Arrow-right Camera
Subscribe now

COVID-19

Spokane Veterans Home employee tests positive for COVID-19

A health care worker at the Spokane Veterans Home, a nursing home at 222 E. Fifth Ave., returned to work three days after being tested for COVID-19. The employee worked on Friday and Monday – when the test result came back positive. (Google Maps)

A health care worker at the Spokane Veterans Home returned to work three days after being tested for COVID-19. The employee worked on Friday and Monday – when the test result came back positive.

The Washington Department of Veterans Affairs, which runs the nursing home at 222 E. Fifth Ave., said officials are working with the local health district and the employee is now self-quarantined at home.

“Additional environmental cleaning is taking place in areas of the building that the staff member worked in,” the department said in a letter to families and guardians Monday evening.

“We are in the process of developing a timeline to determine where in the building the staff person was while at work, which will help us determine next steps,” the department said. “We know that this news is difficult to hear and want to reassure you that we are doing everything within our power to keep your loved one safe and healthy.”

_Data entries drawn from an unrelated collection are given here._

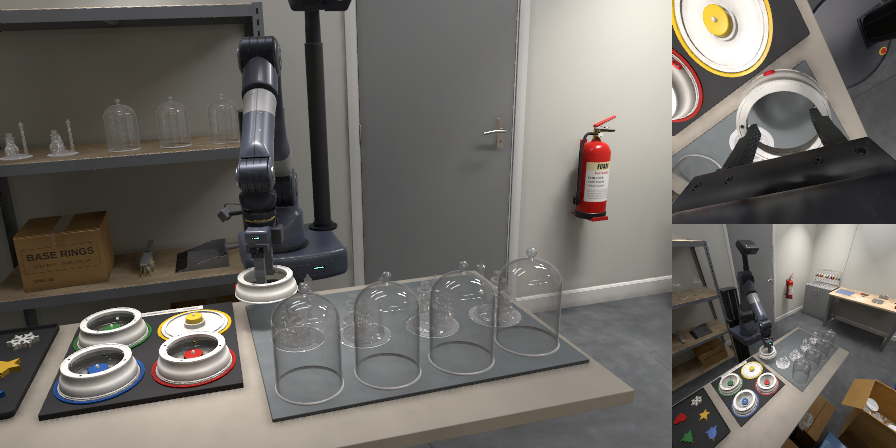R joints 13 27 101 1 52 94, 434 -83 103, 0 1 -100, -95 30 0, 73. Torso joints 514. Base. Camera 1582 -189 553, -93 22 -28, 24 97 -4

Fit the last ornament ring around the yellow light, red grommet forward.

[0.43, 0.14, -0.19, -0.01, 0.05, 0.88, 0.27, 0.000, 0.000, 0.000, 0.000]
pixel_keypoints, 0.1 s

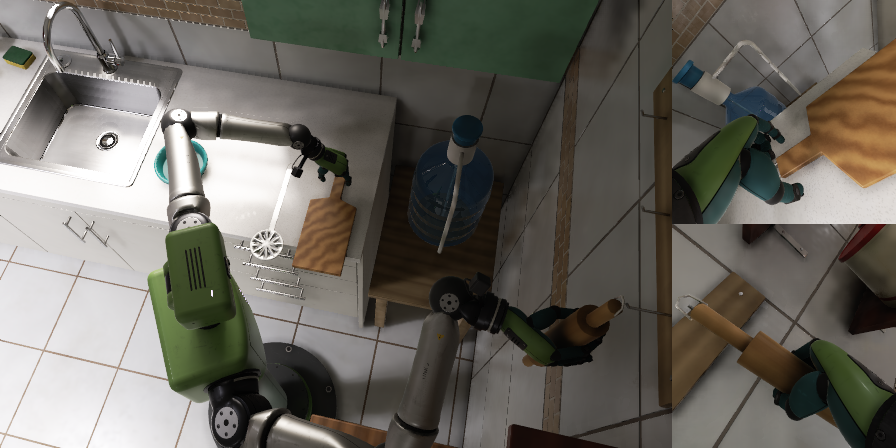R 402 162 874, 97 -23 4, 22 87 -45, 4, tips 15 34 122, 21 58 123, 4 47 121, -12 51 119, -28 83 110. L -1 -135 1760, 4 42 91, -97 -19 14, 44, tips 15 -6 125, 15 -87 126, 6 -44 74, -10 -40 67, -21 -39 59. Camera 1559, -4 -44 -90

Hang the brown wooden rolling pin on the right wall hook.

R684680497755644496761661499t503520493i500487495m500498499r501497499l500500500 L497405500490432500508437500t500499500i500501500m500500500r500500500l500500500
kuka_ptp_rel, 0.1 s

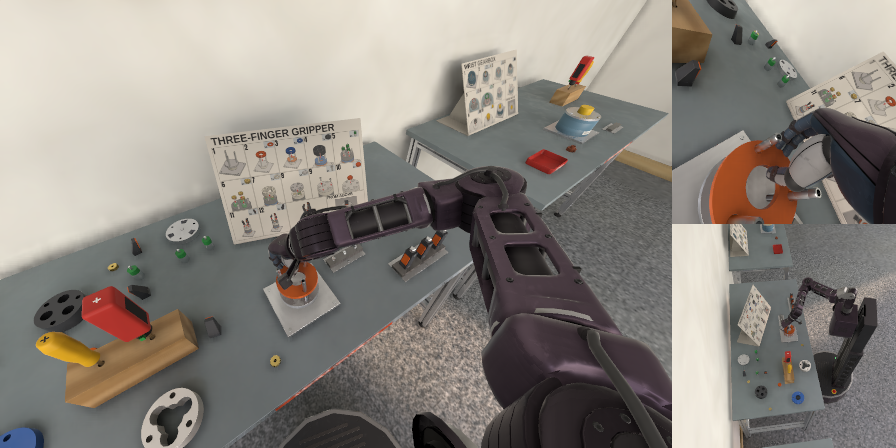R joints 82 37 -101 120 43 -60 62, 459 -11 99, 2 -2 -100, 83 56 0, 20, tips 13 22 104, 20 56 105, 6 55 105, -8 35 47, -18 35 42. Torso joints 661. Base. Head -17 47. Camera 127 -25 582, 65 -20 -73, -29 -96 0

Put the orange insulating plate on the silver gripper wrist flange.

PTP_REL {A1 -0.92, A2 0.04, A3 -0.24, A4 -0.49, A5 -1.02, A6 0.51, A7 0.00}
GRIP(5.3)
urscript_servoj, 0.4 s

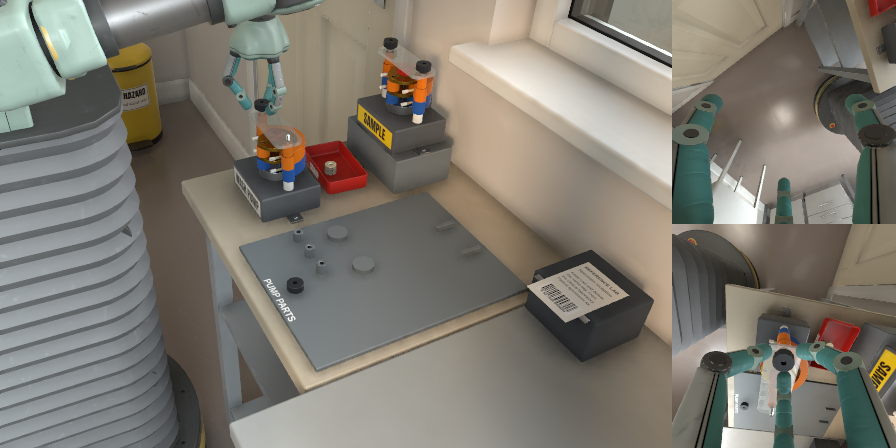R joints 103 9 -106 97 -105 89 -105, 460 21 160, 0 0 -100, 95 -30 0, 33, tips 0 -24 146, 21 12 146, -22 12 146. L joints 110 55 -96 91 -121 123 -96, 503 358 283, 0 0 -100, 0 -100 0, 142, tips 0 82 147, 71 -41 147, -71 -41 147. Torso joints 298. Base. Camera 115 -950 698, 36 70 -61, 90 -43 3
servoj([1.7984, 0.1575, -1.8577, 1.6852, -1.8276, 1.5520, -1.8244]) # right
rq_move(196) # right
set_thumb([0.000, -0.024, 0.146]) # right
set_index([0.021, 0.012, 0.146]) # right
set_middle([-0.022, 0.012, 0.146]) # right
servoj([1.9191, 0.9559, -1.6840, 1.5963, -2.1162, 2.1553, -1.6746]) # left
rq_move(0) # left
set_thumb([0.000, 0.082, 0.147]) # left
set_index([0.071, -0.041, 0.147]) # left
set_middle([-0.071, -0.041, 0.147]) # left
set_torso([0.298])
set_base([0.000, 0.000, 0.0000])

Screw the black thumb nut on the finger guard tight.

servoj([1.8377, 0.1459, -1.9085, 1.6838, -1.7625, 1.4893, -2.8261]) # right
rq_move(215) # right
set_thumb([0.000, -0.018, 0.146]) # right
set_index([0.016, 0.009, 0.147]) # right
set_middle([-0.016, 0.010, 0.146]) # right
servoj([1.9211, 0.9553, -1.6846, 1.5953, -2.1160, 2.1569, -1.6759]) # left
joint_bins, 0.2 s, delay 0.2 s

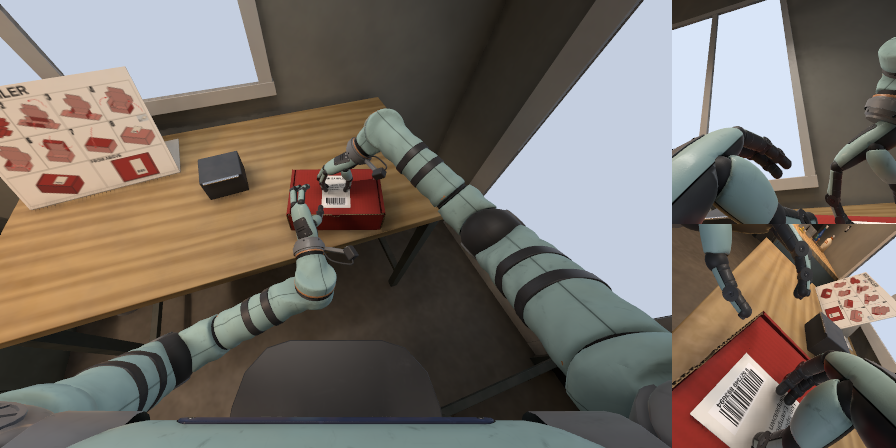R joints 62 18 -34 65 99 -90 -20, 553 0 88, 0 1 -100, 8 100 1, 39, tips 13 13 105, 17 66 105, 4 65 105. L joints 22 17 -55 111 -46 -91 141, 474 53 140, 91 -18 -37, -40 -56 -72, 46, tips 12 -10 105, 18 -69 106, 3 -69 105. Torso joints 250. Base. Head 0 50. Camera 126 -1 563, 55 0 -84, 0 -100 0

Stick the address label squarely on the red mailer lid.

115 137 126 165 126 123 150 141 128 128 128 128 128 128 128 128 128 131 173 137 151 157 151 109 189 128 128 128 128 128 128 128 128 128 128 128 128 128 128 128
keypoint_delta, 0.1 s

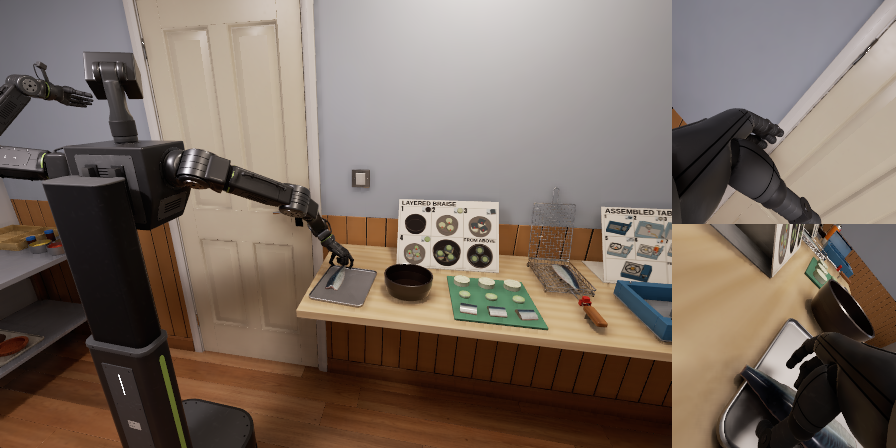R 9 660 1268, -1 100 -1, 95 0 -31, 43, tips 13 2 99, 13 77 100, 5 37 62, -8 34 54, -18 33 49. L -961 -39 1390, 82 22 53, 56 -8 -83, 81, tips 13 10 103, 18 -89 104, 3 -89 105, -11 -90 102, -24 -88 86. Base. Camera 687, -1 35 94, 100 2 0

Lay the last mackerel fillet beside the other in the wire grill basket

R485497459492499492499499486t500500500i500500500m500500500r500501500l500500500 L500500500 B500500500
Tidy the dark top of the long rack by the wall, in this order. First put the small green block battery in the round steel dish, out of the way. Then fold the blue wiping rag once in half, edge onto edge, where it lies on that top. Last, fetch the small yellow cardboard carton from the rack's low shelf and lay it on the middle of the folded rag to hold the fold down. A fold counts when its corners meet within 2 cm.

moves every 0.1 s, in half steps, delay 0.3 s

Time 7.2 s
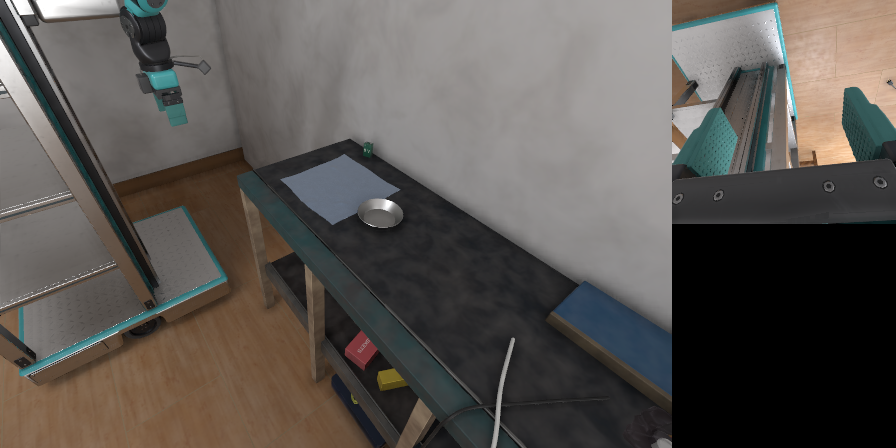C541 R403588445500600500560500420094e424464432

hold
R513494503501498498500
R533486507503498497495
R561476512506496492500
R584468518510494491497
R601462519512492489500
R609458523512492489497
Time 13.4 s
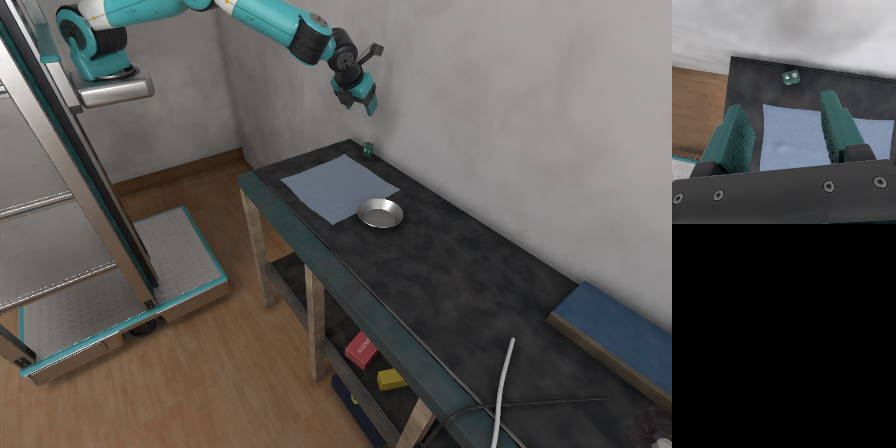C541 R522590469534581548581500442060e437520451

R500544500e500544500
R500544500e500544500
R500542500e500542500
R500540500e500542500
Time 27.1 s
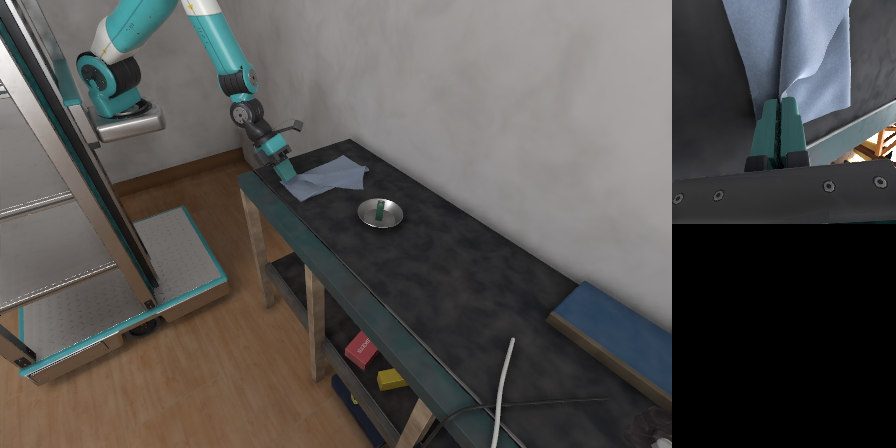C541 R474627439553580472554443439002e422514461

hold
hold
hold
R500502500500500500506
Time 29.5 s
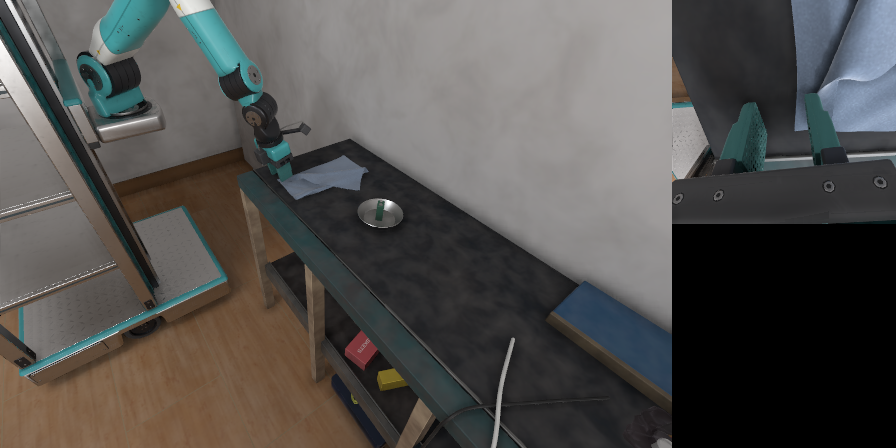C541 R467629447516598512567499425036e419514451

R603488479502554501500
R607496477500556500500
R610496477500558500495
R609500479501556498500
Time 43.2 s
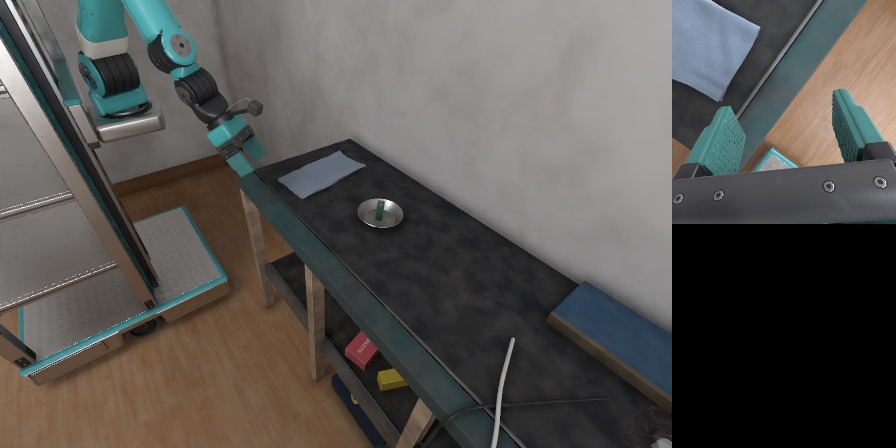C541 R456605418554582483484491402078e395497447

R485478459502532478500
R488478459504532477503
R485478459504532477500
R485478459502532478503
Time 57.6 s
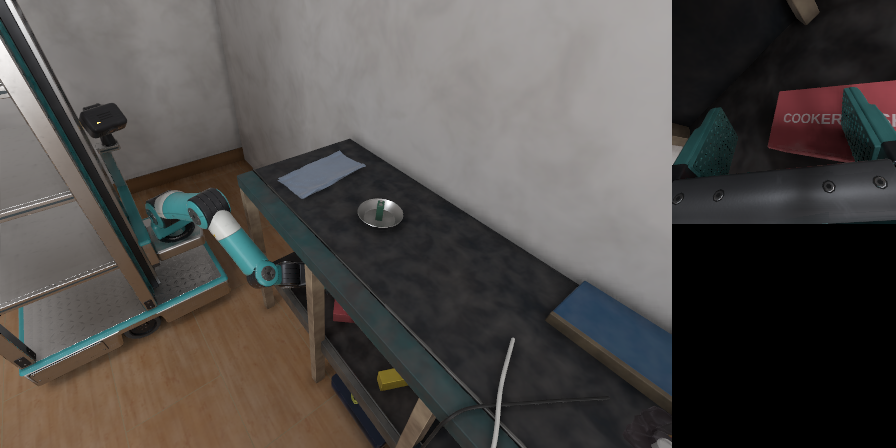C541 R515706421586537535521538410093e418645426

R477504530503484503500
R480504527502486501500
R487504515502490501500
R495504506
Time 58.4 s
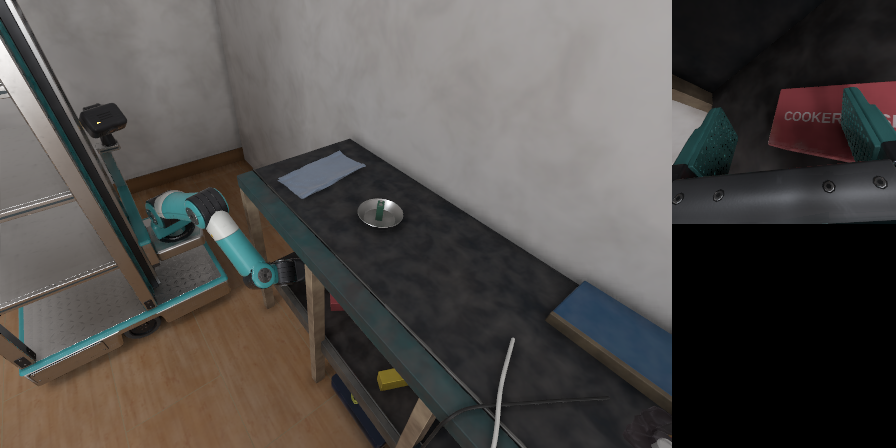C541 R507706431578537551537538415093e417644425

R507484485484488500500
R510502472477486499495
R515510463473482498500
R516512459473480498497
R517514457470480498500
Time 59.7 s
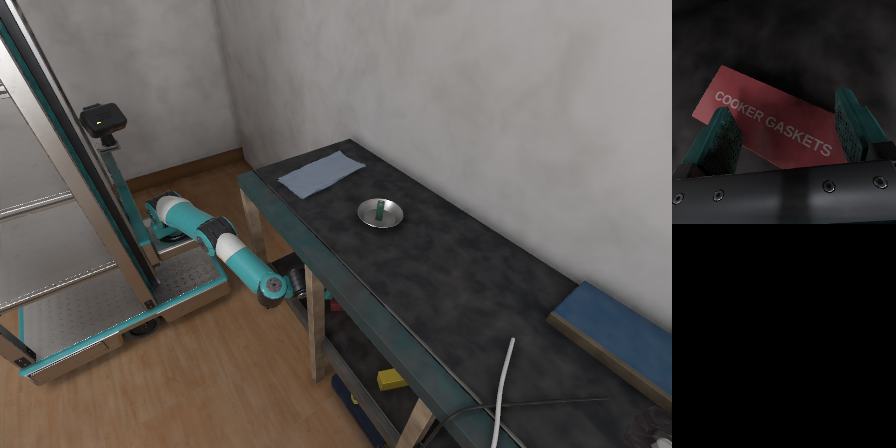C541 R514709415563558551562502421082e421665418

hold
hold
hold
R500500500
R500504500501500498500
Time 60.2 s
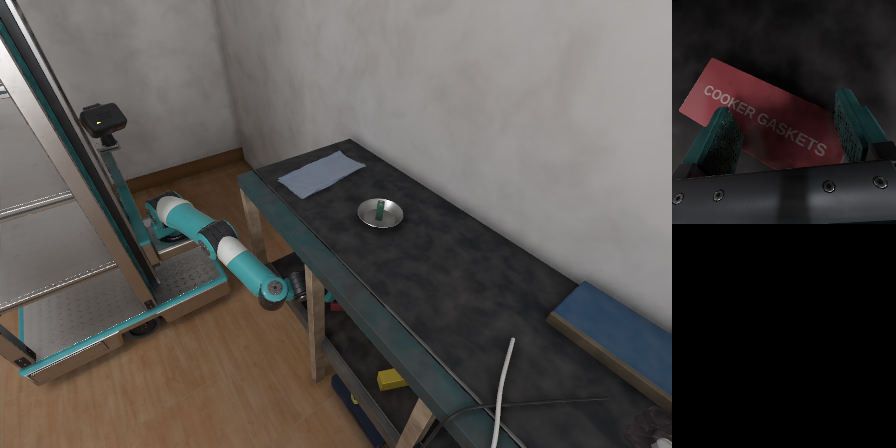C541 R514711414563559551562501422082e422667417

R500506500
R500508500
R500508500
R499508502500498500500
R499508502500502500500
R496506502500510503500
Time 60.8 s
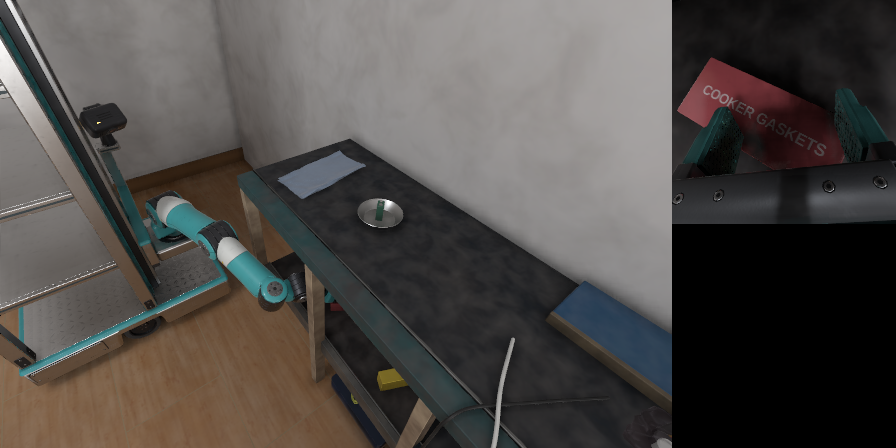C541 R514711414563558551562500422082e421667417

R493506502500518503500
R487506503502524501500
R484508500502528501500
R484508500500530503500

Residents of the facility will be checked for fevers and other symptoms every four hours for the next 14 days, and staff members will be expected to check their own temperatures twice a day, the department said. The facility has a COVID-19 screening area to help with those checks.

The department said the employee was tested on March 23 and “had no known contact with anyone who had tested positive for COVID-19.”

The employee returned to work on Friday after going 72 hours without symptoms, then worked a partial shift on Monday, when the department said it learned of the positive test result.

In an email Monday night, Heidi Audette, the WDVA’s communications and legislative director, confirmed the infected employee is a health care worker. She did not immediately have answers to other questions about the handling of the employee’s illness.

Guidelines from the Centers for Disease Control and Prevention detail when and how health care personnel should return to work if they have a suspected or confirmed case of COVID-19.

Those guidelines say an ill health care worker should show an improvement in respiratory symptoms, a loss of fever and a negative test result, or they should wait three days after recovering from all symptoms, among other requirements.

The VA didn’t say whether the employee had worn a face mask or taken other precautions after returning to work, as the CDC urges.

The VA said it would clarify its protocols to state that any employee who has been tested for COVID-19 must show a negative result or be cleared by local health officials in order to return to work.

The Washington Department of Veterans Affairs is separate from the federal agency of the same name, which runs the Mann-Grandstaff VA Medical Center in northwest Spokane.

An outbreak of COVID-19 at a nursing home could be disastrous as seniors are more likely to die from the disease. Since late February, more than 80 residents have been infected and 35 have died at the Life Care Center in Kirkland, Washington.